Die Gründe, die in der Rechtsprechung des BSG zu den sogenannten Vorpraktika dazu geführt haben, ihren Ausbildungscharakter unter bestimmten Voraussetzungen auch dann anzuerkennen, wenn ein solches Vorpraktikum nach der Ausbildungsordnung nicht vorgeschrieben ist (BSGE 62, 239, 241f = SozR 5870 § 2 Nr 53), müssen für den von der Universität Hamburg vorgeschriebenen oder dringend empfohlenen Auslandsaufenthalt wegen der ähnlichen Interessenlage ebenfalls gelten. Nach den Tatsachenfeststellungen des LSG diente der Aufenthalt der Tochter des Klägers im englischen Sprachgebiet der Erlangung berufsspezifischer Kenntnisse und war von theoretischem Unterricht begleitet, war also nicht in die freie Gestaltung der Tochter des Klägers gestellt. Nach der vom LSG festgestellten tatsächlichen Handhabung der Bestimmungen - mag diese rechtmäßig oder unrechtmäßig sein - wird diese Art der Vervollkommnung der Sprachkenntnisse zwar nur für die Dauer von drei Monaten verlangt, für die übrige Zeit bis zu einem Jahr aber dringend empfohlen. Wenn ein Student einer solchen dringenden Empfehlung folgt, so kann es den Ausbildungscharakter des Auslandsaufenthalts nicht beeinträchtigen, wenn er für die Vervollkommnung seiner Sprachkenntnisse mehr tut als unbedingt erforderlich. Das LSG ist daher zutreffend davon ausgegangen, daß der Auslandsaufenthalt von 12 Monaten für das Studium der Tochter des Klägers nicht nur lediglich nützlich, sondern eine wichtige Phase war und die empfohlene Dauer von 12 Monaten nicht überschritt.

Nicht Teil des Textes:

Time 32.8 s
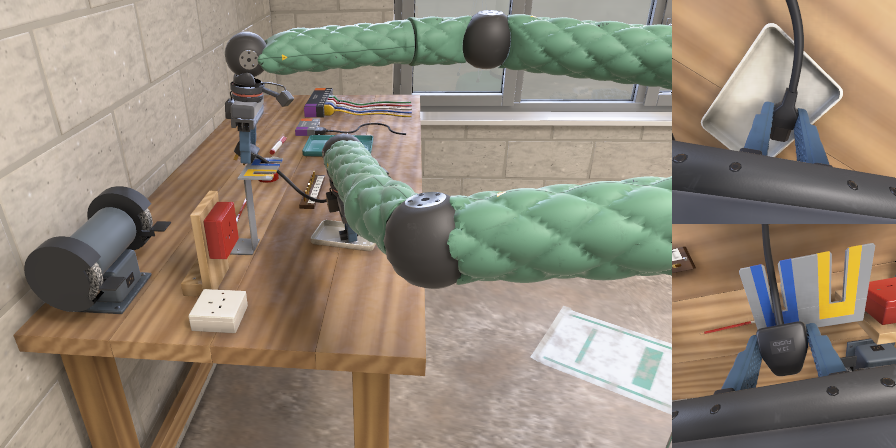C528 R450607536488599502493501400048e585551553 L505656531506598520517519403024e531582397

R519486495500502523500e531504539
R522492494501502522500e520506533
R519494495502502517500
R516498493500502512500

Zwar wird den Studierenden nach den Feststellungen des LSG geraten, die wichtige Phase der Auslandserfahrung zwischen Eingangs- und Hauptphase einzuplanen. Gleichwohl handelt es sich um einen Teil der Universitätsausbildung, wenn er der Eingangsphase vorausgeht, aber von der Universität so behandelt und anerkannt wird, als wenn er zwischen Eingangs- und Hauptphase durchgeführt worden wäre. Das ist nach den Feststellungen des LSG aber der Fall. Zwar steht vor der Immatrikulation noch nicht fest, ob es zu der angestrebten Universitätsausbildung kommt. Wird ein Kind aber immatrikuliert und erkennt die Universität den früheren Auslandsaufenthalt so an, als wäre er nach der Immatrikulation in der vorgeschriebenen oder dringend empfohlenen Art und Zeit durchgeführt worden, so kann er auch im Rahmen des § 2 BKGG nicht anders behandelt werden.

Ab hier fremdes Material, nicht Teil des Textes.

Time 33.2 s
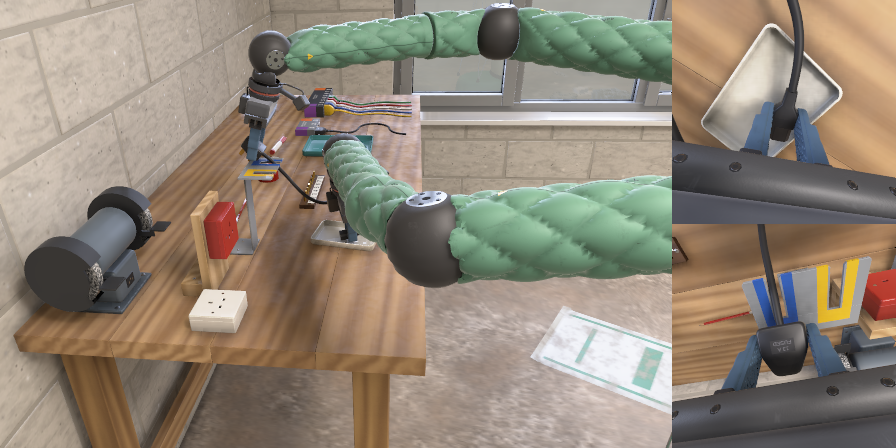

Die Rüge der Beklagten, das LSG hätte noch Beweis darüber erheben müssen, ob der Tochter des Klägers während ihres Englandaufenthaltes aus dem Ausbildungsverhältnis Bruttobezüge in Höhe von wenigstens 750,- DM zugestanden hätten, ist nicht begründet. Insbesondere brauchte das LSG die vom Kläger in seinem Widerspruchsschreiben angebotene Bescheinigung der Gasteltern über freie Unterkunft und Verpflegung sowie über das gezahlte Taschengeld nicht beizuziehen. Das LSG konnte insoweit von den Angaben des Klägers ausgehen, denn weder aus dem Vortrag der Beklagten noch aus den Akten ergaben sich Anhaltspunkte dafür, daß diese unrichtig waren. Die gewährten Sachbezüge sind mit monatlich 510,- DM für das Jahr 1986 anzusetzen, weil insoweit die Sachbezugsverordnung vom 20. Dezember 1985 (BGBl I,2556) anzuwenden ist (vgl Urteil des erkennenden Senats vom 7. September 1988 - 10 RKg 5/87 -). Unter Berücksichtigung des Taschengeldes, das monatlich nicht mehr als umgerechnet 54,- DM betrug, ergab sich eine Ausbildungsvergütung von nicht mehr als 750,- DM monatlich.
Die Revision der Beklagten konnte danach keinen Erfolg haben. Die Kostenentscheidung beruht auf § 193 SGG.